3 reasons now is time to push patient capital into real estate
For people with patient or idle capital, the time to invest in real estate is now when inflation is eroding values across board and the Covid-19 pandemic has upgraded the work-fromhome (WFH) life.
There are lots of speculations on why real estate is not a profitable business. While this line of thought carries some weight, Purple Capital, a real estate investment firm, says there are good reasons real estate is actually a profitable venture and, therefore, worth investing in.
Real estate hedges inflation as it appreciates in value
Value appreciation in real estate refers to the increase in the value of property over time. In economics, appreciation of real estate comes as a result of inflation, an increase in job opportunities, and a major development in a city, town or country such as road infrastructure, industry or school.

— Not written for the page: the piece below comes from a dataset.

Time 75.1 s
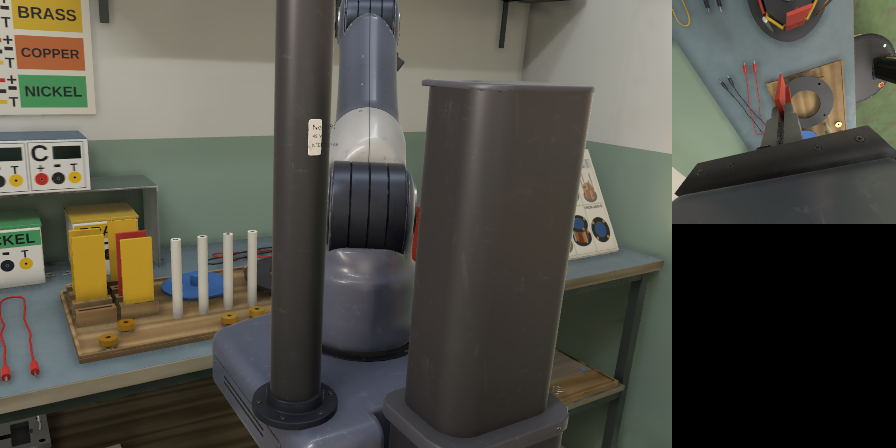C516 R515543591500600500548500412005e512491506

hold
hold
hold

Nigeria is currently experiencing a hyper-inflation. Its March inflation figure peaked at 18.17 percent as recorded by the National Bureau of Statistics (NBS) in its recent GDP report. This, therefore, is the time to move patient capital into real estate in expectation of increase in value.
With the world changing, especially with the pandemic that has led to an appreciation of homes and an urge to upgrade the work-from-home life, demand for real estate is high now, particularly at the mid-income residential market segment.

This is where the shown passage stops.